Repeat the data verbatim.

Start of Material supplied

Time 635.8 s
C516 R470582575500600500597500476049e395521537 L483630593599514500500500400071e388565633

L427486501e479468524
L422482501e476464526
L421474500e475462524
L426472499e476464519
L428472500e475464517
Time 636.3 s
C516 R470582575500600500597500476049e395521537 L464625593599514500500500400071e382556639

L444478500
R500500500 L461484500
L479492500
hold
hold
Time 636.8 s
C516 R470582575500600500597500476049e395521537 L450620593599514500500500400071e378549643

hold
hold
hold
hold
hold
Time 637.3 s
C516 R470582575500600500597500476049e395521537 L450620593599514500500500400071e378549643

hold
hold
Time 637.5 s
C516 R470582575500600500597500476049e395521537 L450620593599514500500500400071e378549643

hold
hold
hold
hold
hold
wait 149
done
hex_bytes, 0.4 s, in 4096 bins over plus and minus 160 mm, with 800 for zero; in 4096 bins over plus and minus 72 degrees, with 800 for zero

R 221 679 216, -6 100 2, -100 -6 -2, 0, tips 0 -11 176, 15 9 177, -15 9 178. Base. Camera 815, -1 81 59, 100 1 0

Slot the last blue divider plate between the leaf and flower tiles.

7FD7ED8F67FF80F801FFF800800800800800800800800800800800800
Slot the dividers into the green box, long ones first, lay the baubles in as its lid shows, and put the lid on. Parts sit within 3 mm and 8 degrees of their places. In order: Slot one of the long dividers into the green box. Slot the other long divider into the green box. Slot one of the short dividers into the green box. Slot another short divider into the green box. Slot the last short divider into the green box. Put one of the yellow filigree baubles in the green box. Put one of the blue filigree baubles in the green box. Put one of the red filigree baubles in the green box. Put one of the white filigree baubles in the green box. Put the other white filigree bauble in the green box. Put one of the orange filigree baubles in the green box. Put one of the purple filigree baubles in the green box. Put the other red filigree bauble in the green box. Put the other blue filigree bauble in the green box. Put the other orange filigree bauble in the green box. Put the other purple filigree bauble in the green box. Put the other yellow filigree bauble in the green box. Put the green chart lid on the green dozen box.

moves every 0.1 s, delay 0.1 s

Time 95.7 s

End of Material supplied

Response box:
Time 635.8 s
C516 R470582575500600500597500476049e395521537 L483630593599514500500500400071e388565633

L427486501e479468524
L422482501e476464526
L421474500e475462524
L426472499e476464519
L428472500e475464517
Time 636.3 s
C516 R470582575500600500597500476049e395521537 L464625593599514500500500400071e382556639

L444478500
R500500500 L461484500
L479492500
hold
hold
Time 636.8 s
C516 R470582575500600500597500476049e395521537 L450620593599514500500500400071e378549643

hold
hold
hold
hold
hold
Time 637.3 s
C516 R470582575500600500597500476049e395521537 L450620593599514500500500400071e378549643

hold
hold
Time 637.5 s
C516 R470582575500600500597500476049e395521537 L450620593599514500500500400071e378549643

hold
hold
hold
hold
hold
wait 149
done
hex_bytes, 0.4 s, in 4096 bins over plus and minus 160 mm, with 800 for zero; in 4096 bins over plus and minus 72 degrees, with 800 for zero

R 221 679 216, -6 100 2, -100 -6 -2, 0, tips 0 -11 176, 15 9 177, -15 9 178. Base. Camera 815, -1 81 59, 100 1 0

Slot the last blue divider plate between the leaf and flower tiles.

7FD7ED8F67FF80F801FFF800800800800800800800800800800800800
Slot the dividers into the green box, long ones first, lay the baubles in as its lid shows, and put the lid on. Parts sit within 3 mm and 8 degrees of their places. In order: Slot one of the long dividers into the green box. Slot the other long divider into the green box. Slot one of the short dividers into the green box. Slot another short divider into the green box. Slot the last short divider into the green box. Put one of the yellow filigree baubles in the green box. Put one of the blue filigree baubles in the green box. Put one of the red filigree baubles in the green box. Put one of the white filigree baubles in the green box. Put the other white filigree bauble in the green box. Put one of the orange filigree baubles in the green box. Put one of the purple filigree baubles in the green box. Put the other red filigree bauble in the green box. Put the other blue filigree bauble in the green box. Put the other orange filigree bauble in the green box. Put the other purple filigree bauble in the green box. Put the other yellow filigree bauble in the green box. Put the green chart lid on the green dozen box.

moves every 0.1 s, delay 0.1 s

Time 95.7 s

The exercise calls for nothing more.